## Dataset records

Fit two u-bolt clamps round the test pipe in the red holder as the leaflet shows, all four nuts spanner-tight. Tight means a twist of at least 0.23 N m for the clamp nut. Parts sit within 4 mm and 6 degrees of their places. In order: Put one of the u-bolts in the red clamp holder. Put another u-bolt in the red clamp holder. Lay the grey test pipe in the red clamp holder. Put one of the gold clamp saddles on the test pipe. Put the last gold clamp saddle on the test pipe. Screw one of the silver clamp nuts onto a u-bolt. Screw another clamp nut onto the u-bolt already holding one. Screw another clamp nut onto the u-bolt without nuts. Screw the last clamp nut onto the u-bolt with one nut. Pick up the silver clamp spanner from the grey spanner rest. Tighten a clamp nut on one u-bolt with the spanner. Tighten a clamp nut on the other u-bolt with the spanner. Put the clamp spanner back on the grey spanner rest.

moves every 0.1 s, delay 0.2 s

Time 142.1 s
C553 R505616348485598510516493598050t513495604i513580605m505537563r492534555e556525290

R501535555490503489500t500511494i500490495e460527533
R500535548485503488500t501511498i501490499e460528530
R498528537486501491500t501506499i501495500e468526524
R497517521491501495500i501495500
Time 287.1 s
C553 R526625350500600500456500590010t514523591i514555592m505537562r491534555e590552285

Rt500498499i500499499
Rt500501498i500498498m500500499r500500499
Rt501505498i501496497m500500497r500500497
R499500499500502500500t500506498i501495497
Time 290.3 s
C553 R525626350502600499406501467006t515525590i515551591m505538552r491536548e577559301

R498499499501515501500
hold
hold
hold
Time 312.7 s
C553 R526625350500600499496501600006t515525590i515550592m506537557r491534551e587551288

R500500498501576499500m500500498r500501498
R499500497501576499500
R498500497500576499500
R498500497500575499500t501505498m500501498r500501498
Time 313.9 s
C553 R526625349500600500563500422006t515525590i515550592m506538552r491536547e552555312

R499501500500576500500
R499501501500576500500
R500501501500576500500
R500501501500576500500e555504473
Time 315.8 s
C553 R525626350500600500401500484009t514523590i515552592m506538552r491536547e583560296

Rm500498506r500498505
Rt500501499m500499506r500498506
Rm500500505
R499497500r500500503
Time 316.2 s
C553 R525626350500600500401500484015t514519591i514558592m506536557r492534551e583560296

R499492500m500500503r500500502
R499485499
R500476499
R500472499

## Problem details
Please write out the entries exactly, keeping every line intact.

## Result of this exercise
Fit two u-bolt clamps round the test pipe in the red holder as the leaflet shows, all four nuts spanner-tight. Tight means a twist of at least 0.23 N m for the clamp nut. Parts sit within 4 mm and 6 degrees of their places. In order: Put one of the u-bolts in the red clamp holder. Put another u-bolt in the red clamp holder. Lay the grey test pipe in the red clamp holder. Put one of the gold clamp saddles on the test pipe. Put the last gold clamp saddle on the test pipe. Screw one of the silver clamp nuts onto a u-bolt. Screw another clamp nut onto the u-bolt already holding one. Screw another clamp nut onto the u-bolt without nuts. Screw the last clamp nut onto the u-bolt with one nut. Pick up the silver clamp spanner from the grey spanner rest. Tighten a clamp nut on one u-bolt with the spanner. Tighten a clamp nut on the other u-bolt with the spanner. Put the clamp spanner back on the grey spanner rest.

moves every 0.1 s, delay 0.2 s

Time 142.1 s
C553 R505616348485598510516493598050t513495604i513580605m505537563r492534555e556525290

R501535555490503489500t500511494i500490495e460527533
R500535548485503488500t501511498i501490499e460528530
R498528537486501491500t501506499i501495500e468526524
R497517521491501495500i501495500
Time 287.1 s
C553 R526625350500600500456500590010t514523591i514555592m505537562r491534555e590552285

Rt500498499i500499499
Rt500501498i500498498m500500499r500500499
Rt501505498i501496497m500500497r500500497
R499500499500502500500t500506498i501495497
Time 290.3 s
C553 R525626350502600499406501467006t515525590i515551591m505538552r491536548e577559301

R498499499501515501500
hold
hold
hold
Time 312.7 s
C553 R526625350500600499496501600006t515525590i515550592m506537557r491534551e587551288

R500500498501576499500m500500498r500501498
R499500497501576499500
R498500497500576499500
R498500497500575499500t501505498m500501498r500501498
Time 313.9 s
C553 R526625349500600500563500422006t515525590i515550592m506538552r491536547e552555312

R499501500500576500500
R499501501500576500500
R500501501500576500500
R500501501500576500500e555504473
Time 315.8 s
C553 R525626350500600500401500484009t514523590i515552592m506538552r491536547e583560296

Rm500498506r500498505
Rt500501499m500499506r500498506
Rm500500505
R499497500r500500503
Time 316.2 s
C553 R525626350500600500401500484015t514519591i514558592m506536557r492534551e583560296

R499492500m500500503r500500502
R499485499
R500476499
R500472499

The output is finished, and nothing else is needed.